Türkiye’nin Temmuz 2003’de BMGK için adaylığını ilan ettiğini ve 5 yıla
aşkın bir süredir bu çerçevede çalışmalarını yürüttüğünü belirten Babacan,
Türkiye’nin geçici üyeliğe seçilmesinde üç önemli faktörün etkili olduğunu
kaydetti. Babacan bunları, Türkiye’nin yaptığı siyasi ve ekonomik reformlar,
etkin dış politika ve tüm bunların iyi bir iletişimle dünyaya tanıtılması olarak
sıraladı.
Yapılan oylamanın gizli olduğuna dikkati çeken Babacan, ülkeler ne kadar
sözlü taahhüt verseler de, gizli oylamanın sonucunu bilmenin çok zor olduğunu
ifade etti. Konuya ilişkin İzlanda’yı örnek gösteren Babacan, İzlanda’ya verilen
taahhüdün tamamı oya dönüşseydi, İzlanda’nın seçilebileceğini bildirdi.
"Ülkeler ve insanlar gerçekten ikna oluyor. Onların gönüllerini
kazanabilmiş miyiz?

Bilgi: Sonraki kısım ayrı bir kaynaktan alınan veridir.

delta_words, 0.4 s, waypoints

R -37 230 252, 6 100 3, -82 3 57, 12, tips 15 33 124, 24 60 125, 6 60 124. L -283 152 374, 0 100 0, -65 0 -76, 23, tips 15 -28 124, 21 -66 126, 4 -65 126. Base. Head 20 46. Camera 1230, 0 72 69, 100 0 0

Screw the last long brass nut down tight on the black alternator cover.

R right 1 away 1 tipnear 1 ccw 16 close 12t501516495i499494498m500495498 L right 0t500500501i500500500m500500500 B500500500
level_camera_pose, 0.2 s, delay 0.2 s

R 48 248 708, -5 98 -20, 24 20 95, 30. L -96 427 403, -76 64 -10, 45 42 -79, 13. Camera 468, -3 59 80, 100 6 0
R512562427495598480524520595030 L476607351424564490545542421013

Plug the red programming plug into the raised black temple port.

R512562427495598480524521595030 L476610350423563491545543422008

Bu başarıdaki temel faktör" diyen Babacan, daimi temsilciler
nezdinde de yoğun kampanya sürdürdüklerini, yoğun iletişimin ve tanıtımın faydalı
olduğunu söyledi.
-

"KONULARIN ÖNEMLİ BİR BÖLÜMÜ ZATEN YAKINDAN TAKİP EDİLEN KONULAR"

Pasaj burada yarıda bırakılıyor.